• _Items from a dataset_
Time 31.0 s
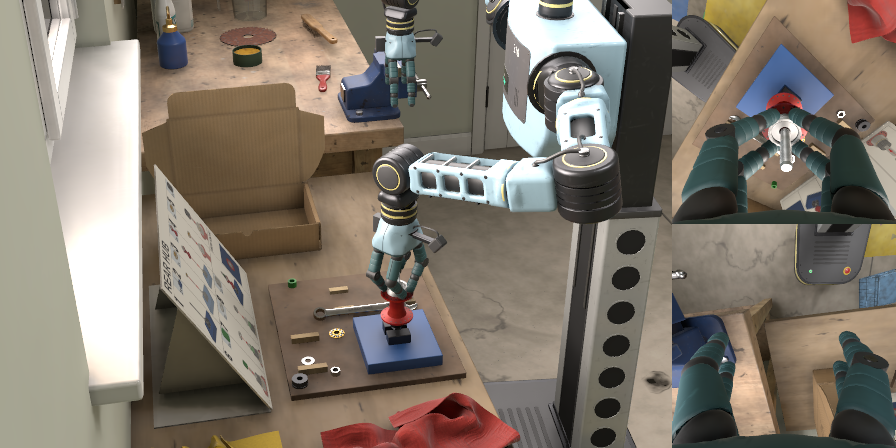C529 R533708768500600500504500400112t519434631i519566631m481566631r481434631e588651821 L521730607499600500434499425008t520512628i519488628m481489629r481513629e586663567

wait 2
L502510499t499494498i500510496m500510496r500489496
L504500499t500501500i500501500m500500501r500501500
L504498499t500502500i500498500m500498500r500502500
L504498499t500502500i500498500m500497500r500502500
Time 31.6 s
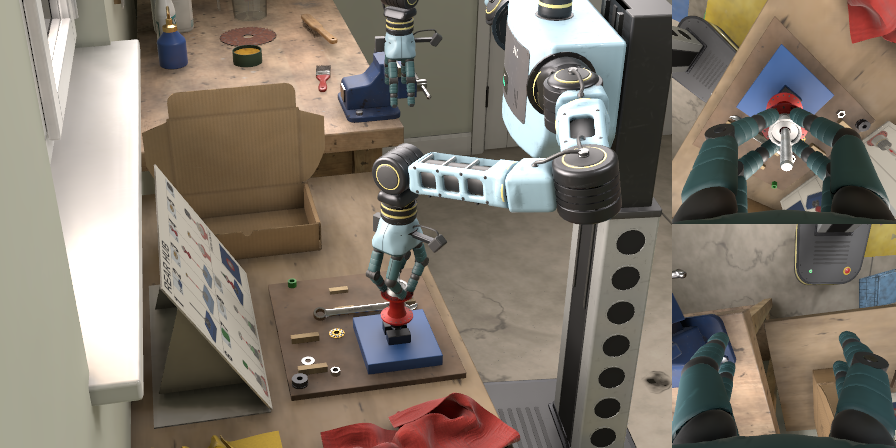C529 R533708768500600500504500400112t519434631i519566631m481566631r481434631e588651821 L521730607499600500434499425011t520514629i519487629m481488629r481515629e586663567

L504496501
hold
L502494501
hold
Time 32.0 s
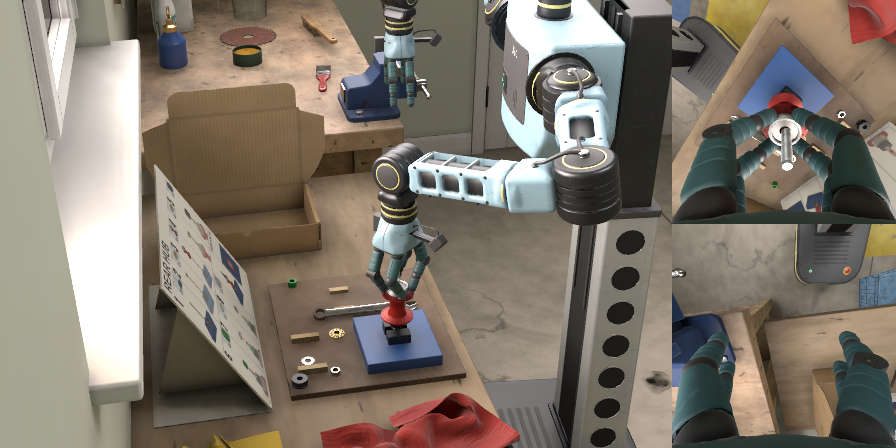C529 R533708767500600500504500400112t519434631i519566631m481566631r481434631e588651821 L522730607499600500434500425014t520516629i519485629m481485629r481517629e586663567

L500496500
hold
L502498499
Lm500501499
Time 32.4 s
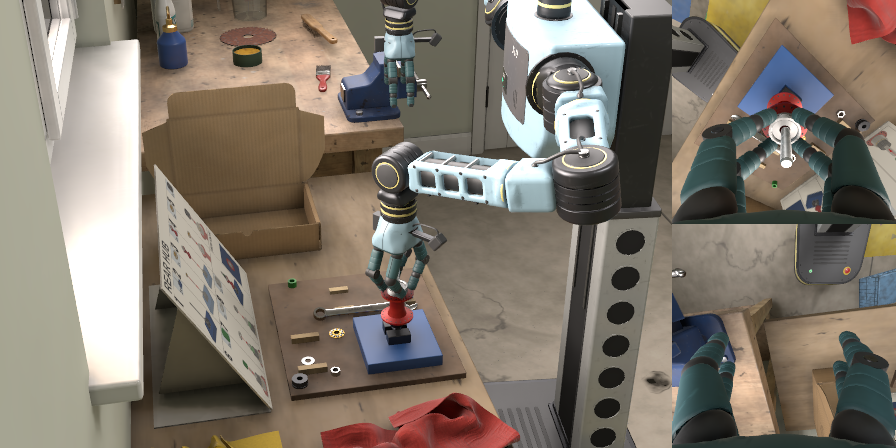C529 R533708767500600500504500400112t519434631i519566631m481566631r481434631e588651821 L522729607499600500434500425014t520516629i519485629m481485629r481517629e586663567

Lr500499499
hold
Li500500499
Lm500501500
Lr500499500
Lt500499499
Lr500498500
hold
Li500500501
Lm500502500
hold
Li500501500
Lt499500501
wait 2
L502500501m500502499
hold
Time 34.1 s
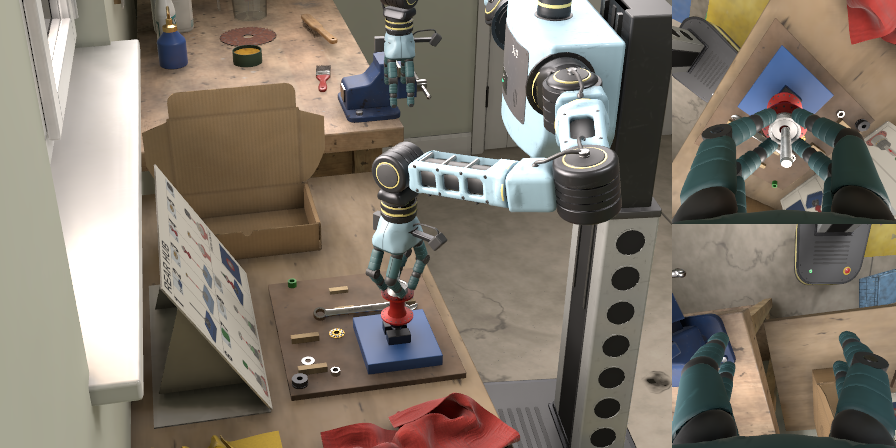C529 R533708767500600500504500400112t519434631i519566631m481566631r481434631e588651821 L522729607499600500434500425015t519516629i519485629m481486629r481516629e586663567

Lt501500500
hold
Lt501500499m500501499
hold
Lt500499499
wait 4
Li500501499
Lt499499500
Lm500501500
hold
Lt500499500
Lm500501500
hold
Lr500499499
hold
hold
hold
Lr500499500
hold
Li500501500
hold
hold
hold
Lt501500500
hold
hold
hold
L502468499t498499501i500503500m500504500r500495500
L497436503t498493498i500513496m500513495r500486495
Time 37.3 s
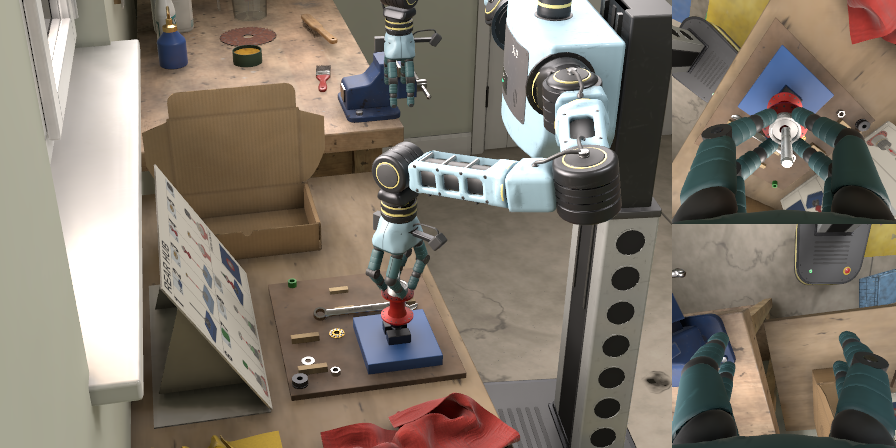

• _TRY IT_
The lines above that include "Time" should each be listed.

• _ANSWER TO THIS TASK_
Time 31.0 s
Time 31.6 s
Time 32.0 s
Time 32.4 s
Time 34.1 s
Time 37.3 s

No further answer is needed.